# Comma Operator: ,

Visual Studio .NET 2003

The comma operator allows grouping two statements where one is expected.

```expression , assignment-expression
```

The comma operator has left-to-right associativity. Two expressions separated by a comma are evaluated left to right. The left operand is always evaluated, and all side effects are completed before the right operand is evaluated.

Commas can be used as separators in some contexts, such as function argument lists. Do not confuse the use of the comma as a separator with its use as an operator; the two uses are completely different.

Consider the expression

e1 , e2

The type and value of the expression are the type and value of e2; the result of evaluating e1 is discarded. The result is an l-value if the right operand is an l-value.

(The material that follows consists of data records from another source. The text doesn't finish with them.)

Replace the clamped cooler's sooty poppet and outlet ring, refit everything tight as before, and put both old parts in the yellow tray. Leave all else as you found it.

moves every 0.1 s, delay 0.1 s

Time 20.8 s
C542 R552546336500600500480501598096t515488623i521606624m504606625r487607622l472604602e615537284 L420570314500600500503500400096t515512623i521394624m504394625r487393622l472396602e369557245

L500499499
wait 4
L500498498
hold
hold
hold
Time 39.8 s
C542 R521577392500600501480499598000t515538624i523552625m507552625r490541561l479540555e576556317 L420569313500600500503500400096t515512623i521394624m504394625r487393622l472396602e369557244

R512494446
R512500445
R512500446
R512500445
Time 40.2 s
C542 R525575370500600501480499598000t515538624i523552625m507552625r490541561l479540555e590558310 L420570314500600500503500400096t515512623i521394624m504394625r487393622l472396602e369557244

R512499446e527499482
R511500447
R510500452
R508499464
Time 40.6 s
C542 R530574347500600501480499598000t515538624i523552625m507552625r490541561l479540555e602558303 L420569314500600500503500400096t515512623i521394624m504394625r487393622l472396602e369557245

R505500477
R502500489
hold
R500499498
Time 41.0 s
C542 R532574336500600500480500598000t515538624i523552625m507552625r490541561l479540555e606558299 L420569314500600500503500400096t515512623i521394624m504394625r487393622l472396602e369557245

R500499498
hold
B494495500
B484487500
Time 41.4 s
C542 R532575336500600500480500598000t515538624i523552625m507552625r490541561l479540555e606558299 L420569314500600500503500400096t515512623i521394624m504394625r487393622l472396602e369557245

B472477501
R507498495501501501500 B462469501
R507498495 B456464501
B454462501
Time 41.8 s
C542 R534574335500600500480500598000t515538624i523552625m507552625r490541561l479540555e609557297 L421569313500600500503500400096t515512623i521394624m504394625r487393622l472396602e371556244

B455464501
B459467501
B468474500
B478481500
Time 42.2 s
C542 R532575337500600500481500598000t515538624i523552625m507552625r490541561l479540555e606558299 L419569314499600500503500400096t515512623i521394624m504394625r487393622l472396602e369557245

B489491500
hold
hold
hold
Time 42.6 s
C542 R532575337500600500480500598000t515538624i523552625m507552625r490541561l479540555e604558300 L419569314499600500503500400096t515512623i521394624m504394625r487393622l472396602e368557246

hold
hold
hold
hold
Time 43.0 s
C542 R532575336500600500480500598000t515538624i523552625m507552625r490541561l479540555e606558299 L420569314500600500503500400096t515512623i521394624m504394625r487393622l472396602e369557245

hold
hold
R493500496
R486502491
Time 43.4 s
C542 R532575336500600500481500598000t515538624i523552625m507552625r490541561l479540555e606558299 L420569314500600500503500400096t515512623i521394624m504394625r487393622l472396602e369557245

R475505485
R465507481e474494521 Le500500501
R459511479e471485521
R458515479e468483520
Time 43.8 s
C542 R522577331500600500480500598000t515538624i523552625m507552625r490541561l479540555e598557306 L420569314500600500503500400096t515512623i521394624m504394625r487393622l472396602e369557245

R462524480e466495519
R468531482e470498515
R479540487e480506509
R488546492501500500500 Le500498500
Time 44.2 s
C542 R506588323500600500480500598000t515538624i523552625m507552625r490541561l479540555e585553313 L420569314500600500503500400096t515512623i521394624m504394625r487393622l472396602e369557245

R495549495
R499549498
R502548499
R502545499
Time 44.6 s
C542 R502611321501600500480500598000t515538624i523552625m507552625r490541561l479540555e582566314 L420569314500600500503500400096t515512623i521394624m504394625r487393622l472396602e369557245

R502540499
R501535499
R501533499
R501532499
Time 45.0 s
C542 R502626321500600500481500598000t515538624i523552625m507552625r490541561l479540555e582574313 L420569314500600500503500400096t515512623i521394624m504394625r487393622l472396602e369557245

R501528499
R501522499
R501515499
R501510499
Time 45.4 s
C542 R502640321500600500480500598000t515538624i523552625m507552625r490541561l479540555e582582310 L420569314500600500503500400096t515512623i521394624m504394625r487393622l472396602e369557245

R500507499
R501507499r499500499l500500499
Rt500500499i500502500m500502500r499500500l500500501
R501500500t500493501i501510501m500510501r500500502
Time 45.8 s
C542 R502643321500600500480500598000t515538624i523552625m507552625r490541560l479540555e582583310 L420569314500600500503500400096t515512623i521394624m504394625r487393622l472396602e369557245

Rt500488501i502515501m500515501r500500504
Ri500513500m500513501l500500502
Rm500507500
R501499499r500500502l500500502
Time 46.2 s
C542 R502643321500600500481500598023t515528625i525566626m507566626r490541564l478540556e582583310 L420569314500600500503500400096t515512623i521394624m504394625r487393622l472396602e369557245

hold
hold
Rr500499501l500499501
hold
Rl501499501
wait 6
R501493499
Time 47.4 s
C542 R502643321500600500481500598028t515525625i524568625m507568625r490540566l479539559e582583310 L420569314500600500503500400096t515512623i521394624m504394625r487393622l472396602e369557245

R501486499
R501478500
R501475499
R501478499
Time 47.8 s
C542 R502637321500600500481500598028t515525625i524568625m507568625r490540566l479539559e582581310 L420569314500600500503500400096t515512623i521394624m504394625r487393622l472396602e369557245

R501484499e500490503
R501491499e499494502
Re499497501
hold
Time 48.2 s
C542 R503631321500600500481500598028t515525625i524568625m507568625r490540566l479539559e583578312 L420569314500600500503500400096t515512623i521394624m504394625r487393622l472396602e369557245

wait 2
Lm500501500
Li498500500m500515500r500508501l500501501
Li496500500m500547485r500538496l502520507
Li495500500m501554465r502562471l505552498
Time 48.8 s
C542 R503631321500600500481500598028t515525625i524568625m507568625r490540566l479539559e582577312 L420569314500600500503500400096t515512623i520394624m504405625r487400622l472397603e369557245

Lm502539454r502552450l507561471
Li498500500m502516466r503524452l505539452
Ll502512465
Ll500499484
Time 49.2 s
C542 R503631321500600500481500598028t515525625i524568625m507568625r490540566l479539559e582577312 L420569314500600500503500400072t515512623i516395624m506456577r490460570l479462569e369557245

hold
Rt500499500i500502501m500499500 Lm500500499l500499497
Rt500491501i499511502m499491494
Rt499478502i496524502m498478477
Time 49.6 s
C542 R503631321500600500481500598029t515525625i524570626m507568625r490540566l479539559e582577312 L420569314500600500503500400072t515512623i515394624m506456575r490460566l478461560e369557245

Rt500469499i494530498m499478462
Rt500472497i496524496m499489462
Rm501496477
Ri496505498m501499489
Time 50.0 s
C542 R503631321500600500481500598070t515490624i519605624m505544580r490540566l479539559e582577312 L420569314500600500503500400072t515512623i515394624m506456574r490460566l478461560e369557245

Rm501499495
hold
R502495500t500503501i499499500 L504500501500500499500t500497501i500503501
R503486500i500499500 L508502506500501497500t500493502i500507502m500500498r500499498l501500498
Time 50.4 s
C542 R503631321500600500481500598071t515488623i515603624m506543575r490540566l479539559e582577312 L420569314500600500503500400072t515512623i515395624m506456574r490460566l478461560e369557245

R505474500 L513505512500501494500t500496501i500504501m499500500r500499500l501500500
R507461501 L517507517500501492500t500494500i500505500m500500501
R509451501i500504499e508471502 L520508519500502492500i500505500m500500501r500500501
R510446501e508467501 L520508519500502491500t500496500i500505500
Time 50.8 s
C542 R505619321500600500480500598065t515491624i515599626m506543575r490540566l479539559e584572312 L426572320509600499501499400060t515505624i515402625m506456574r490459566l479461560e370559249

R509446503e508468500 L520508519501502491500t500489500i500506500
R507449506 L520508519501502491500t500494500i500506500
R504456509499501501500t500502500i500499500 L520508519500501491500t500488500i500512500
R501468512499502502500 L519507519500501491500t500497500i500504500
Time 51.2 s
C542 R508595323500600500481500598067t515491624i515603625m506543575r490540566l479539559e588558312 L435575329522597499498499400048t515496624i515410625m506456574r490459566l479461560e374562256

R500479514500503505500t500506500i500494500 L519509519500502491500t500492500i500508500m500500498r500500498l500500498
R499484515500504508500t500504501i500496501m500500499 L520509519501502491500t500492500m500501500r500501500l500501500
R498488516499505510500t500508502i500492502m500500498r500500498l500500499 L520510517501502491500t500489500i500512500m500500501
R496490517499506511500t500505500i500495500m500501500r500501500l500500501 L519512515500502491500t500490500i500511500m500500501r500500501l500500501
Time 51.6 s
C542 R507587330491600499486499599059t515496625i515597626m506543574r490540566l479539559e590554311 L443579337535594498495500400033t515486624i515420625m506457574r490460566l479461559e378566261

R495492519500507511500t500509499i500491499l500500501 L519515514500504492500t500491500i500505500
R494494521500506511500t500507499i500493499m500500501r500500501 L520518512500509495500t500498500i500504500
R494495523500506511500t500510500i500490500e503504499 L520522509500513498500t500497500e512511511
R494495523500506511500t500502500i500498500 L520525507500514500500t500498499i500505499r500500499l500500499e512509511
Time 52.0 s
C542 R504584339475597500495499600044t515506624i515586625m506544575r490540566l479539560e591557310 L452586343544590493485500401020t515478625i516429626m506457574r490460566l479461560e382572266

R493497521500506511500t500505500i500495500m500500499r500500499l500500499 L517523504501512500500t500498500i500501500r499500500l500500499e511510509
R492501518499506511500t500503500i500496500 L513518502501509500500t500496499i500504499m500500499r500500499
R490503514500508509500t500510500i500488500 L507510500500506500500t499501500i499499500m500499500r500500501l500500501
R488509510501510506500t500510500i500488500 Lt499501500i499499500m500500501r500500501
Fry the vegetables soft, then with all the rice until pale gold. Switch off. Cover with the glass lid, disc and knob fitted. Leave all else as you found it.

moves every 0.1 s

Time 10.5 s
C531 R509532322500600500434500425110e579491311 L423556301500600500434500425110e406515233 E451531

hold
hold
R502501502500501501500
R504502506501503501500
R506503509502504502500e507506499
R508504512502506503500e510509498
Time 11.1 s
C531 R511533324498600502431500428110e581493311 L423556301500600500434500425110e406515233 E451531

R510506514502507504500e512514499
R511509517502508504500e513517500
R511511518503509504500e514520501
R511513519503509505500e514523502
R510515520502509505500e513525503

Where the comma is normally used as a separator (for example in actual arguments to functions or aggregate initializers), the comma operator and its operands must be enclosed in parentheses. For example:

```func_one( x, y + 2, z );
func_two( (x--, y + 2), z );
```

In the function call to `func_one` above, three arguments, separated by commas, are passed: `x`, `y + 2`, and `z`. In the function call to `func_two`, parentheses force the compiler to interpret the first comma as the sequential-evaluation operator. This function call passes two arguments to `func_two`. The first argument is the result of the sequential-evaluation operation `(x--, y + 2)`, which has the value and type of the expression `y + 2`; the second argument is `z`.